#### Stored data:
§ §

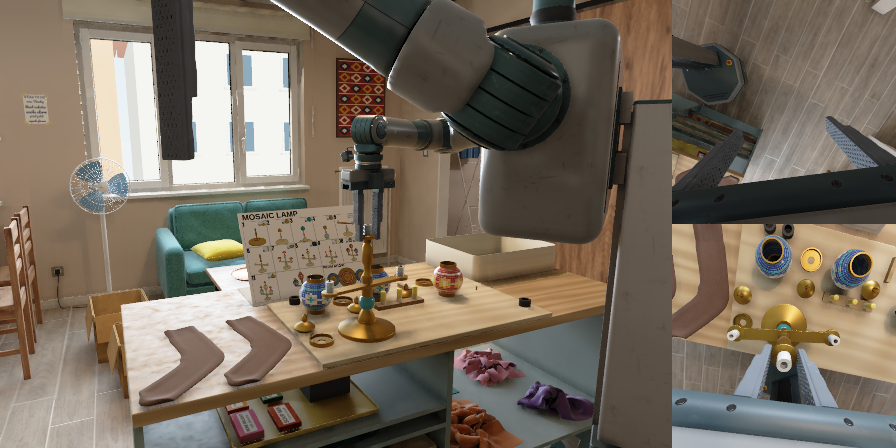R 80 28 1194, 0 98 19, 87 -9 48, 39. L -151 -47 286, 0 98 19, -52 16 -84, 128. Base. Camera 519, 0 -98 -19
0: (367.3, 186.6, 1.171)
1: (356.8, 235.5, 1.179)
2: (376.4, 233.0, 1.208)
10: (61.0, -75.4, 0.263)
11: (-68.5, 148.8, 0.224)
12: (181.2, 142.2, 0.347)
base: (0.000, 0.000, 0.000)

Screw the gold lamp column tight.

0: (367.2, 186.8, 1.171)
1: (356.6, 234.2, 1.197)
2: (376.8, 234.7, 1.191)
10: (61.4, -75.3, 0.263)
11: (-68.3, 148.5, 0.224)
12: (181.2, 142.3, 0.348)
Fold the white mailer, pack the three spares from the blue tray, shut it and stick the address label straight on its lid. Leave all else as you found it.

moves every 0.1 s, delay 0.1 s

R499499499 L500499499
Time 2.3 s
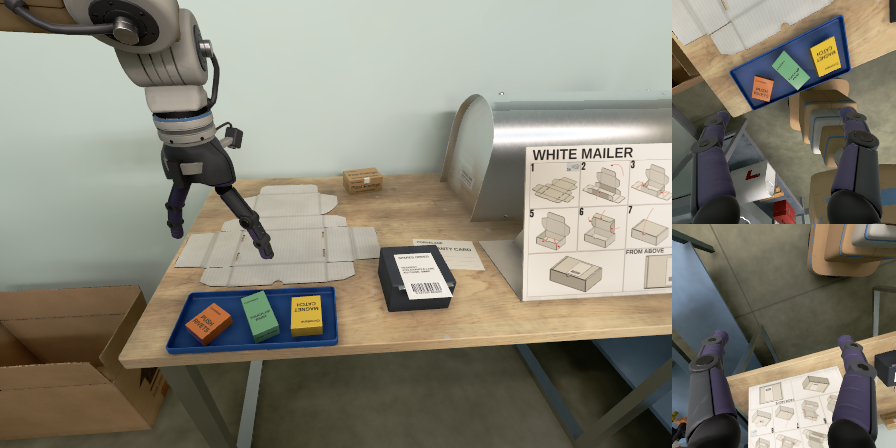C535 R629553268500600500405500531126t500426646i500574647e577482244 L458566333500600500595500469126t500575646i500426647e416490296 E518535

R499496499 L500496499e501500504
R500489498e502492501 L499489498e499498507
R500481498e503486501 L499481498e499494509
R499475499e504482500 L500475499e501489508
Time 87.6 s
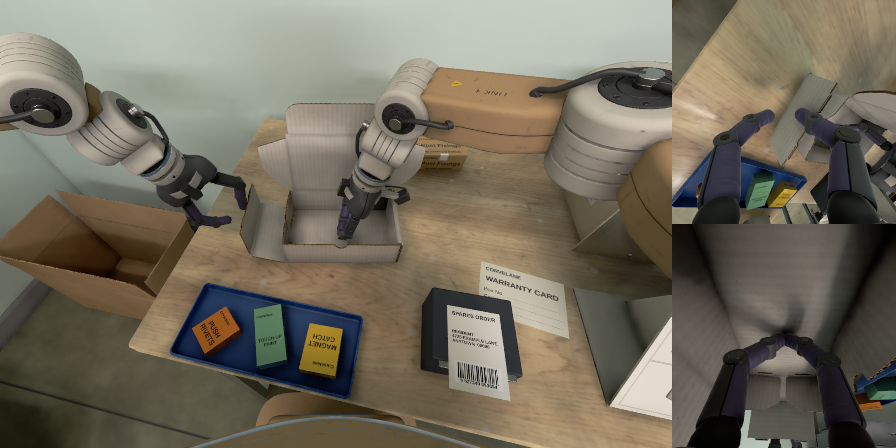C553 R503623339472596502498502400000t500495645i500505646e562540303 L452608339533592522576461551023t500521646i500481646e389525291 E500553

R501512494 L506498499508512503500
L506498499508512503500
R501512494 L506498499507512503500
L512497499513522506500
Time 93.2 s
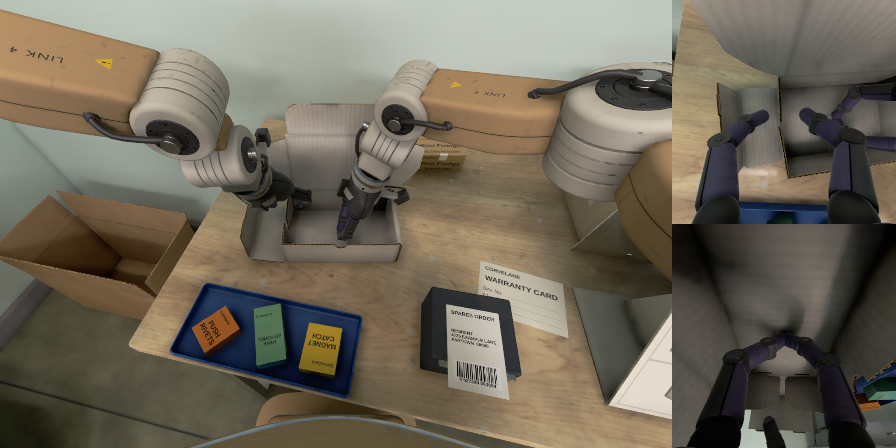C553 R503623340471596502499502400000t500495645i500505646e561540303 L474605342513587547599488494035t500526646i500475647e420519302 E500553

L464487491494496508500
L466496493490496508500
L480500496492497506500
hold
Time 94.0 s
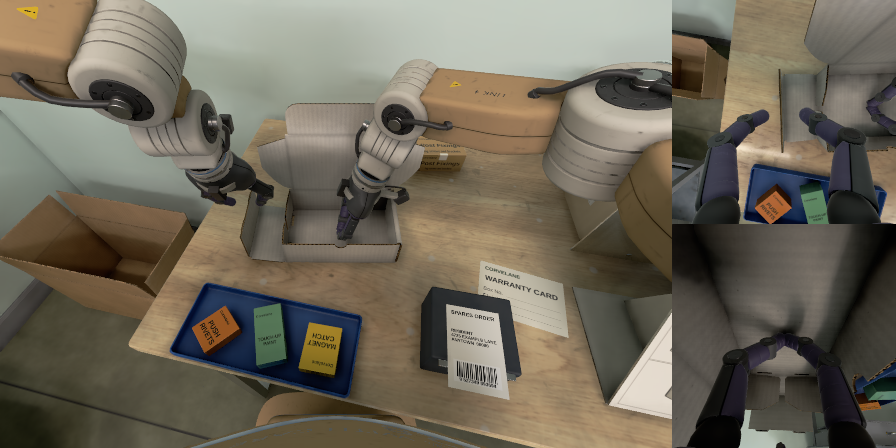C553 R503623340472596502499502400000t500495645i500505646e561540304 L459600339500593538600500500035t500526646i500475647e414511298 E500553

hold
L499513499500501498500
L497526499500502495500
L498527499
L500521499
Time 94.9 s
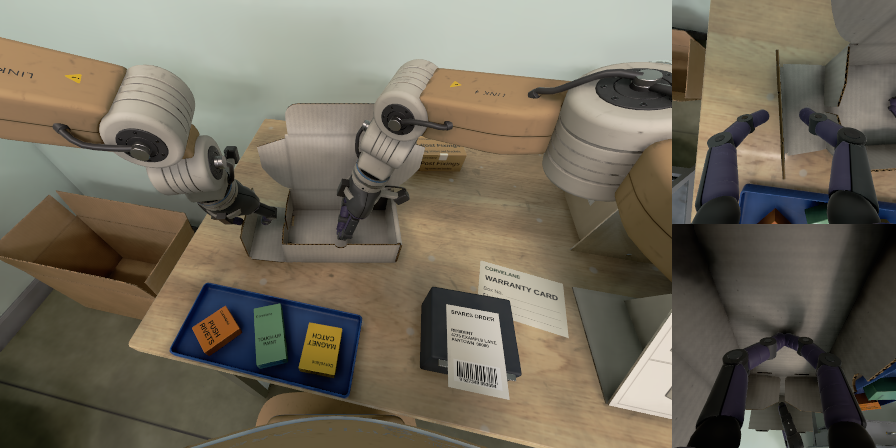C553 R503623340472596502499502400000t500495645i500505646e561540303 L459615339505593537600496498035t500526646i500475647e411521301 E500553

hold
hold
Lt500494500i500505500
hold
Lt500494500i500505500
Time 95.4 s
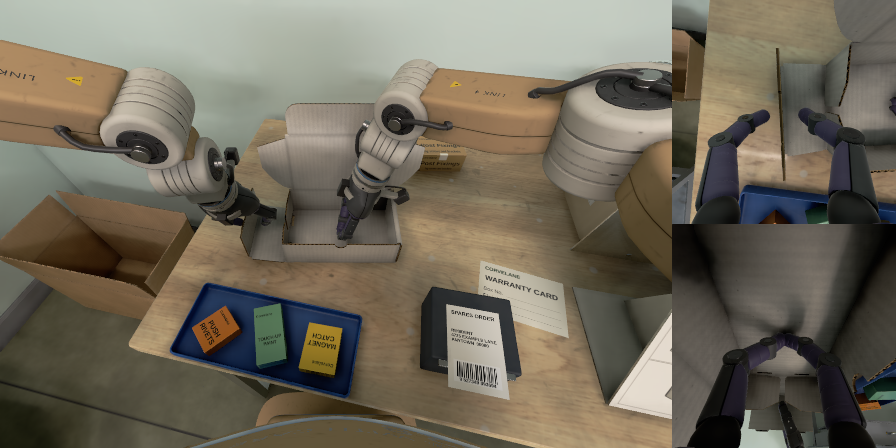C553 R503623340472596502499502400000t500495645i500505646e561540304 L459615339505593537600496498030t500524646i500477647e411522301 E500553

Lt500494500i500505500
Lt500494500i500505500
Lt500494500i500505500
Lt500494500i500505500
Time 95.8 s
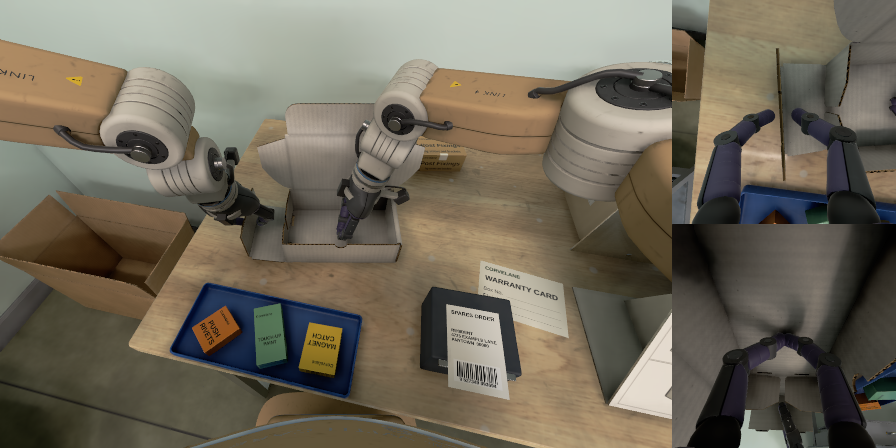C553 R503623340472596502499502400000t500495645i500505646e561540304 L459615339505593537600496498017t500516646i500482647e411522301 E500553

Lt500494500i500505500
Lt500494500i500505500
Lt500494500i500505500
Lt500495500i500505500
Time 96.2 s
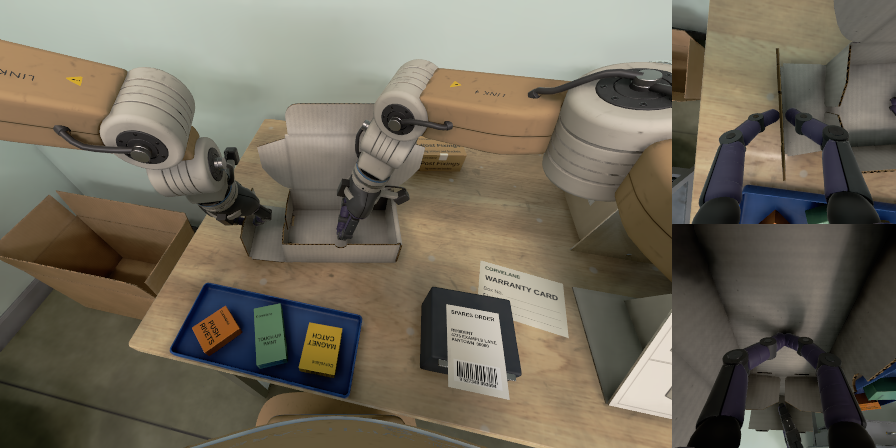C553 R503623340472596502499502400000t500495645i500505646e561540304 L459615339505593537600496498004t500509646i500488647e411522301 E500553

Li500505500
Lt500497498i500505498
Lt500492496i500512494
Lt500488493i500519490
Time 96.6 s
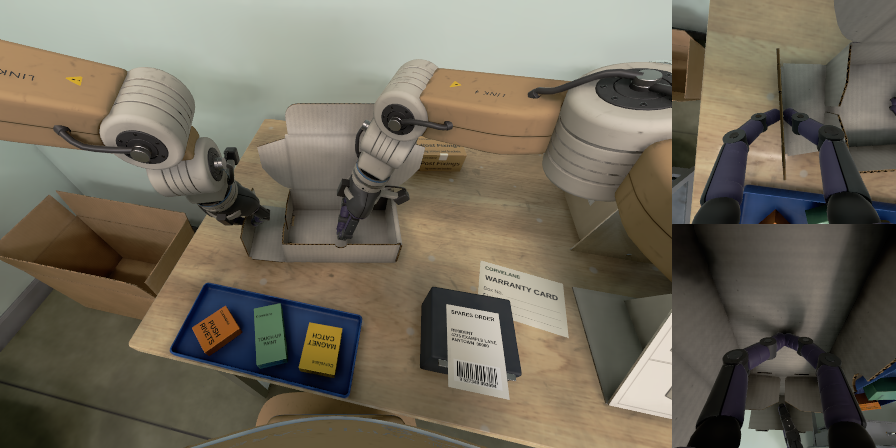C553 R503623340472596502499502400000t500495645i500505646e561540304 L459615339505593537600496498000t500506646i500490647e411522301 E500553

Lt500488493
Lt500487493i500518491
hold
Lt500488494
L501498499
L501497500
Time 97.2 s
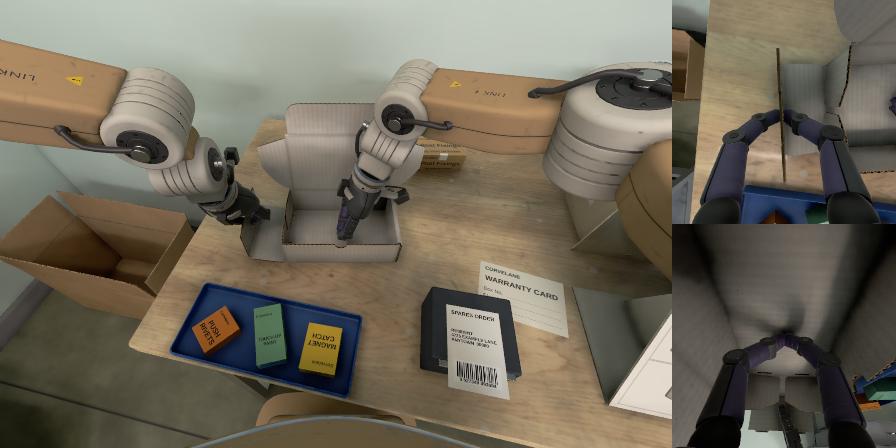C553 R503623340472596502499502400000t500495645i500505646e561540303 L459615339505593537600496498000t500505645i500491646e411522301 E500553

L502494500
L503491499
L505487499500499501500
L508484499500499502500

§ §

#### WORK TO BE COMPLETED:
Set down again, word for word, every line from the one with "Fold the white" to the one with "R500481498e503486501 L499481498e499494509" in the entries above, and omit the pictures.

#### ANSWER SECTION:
Fold the white mailer, pack the three spares from the blue tray, shut it and stick the address label straight on its lid. Leave all else as you found it.

moves every 0.1 s, delay 0.1 s

R499499499 L500499499
Time 2.3 s
C535 R629553268500600500405500531126t500426646i500574647e577482244 L458566333500600500595500469126t500575646i500426647e416490296 E518535

R499496499 L500496499e501500504
R500489498e502492501 L499489498e499498507
R500481498e503486501 L499481498e499494509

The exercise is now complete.